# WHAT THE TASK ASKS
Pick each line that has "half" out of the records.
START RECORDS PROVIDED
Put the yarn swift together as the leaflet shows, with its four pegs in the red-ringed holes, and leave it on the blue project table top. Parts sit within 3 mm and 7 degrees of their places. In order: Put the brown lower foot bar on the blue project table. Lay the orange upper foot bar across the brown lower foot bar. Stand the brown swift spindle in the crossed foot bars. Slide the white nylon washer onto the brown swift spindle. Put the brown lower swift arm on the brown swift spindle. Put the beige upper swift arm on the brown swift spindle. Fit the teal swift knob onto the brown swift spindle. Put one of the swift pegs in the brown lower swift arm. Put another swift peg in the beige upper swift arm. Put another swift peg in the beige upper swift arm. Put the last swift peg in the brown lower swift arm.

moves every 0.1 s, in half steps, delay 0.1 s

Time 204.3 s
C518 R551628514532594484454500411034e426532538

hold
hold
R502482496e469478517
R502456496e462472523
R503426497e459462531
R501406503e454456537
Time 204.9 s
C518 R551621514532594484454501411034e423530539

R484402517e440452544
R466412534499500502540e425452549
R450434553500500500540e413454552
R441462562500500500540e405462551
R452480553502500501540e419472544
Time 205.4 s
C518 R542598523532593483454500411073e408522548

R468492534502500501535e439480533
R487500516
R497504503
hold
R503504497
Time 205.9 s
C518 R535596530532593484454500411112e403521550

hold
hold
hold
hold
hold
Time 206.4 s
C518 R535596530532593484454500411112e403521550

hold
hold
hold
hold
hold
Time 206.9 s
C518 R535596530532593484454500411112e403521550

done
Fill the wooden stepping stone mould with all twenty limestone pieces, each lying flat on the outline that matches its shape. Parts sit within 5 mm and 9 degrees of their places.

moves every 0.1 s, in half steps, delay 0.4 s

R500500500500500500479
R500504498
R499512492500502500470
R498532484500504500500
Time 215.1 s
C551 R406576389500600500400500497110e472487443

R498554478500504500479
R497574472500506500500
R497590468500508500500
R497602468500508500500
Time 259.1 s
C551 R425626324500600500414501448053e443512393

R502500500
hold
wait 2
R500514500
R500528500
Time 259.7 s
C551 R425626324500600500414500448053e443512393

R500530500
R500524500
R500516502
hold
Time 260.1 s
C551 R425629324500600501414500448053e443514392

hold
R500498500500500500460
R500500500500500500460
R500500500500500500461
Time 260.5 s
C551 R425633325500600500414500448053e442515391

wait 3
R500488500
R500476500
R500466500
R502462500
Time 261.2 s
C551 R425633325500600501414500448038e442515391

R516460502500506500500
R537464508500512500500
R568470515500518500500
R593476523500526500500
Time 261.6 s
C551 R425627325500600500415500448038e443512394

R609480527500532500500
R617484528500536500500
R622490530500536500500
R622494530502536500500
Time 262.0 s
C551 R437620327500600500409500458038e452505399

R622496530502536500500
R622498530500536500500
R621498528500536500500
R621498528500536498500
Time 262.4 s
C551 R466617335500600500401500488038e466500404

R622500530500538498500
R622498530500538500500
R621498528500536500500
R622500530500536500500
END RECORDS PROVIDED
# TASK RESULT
moves every 0.1 s, in half steps, delay 0.1 s
moves every 0.1 s, in half steps, delay 0.4 s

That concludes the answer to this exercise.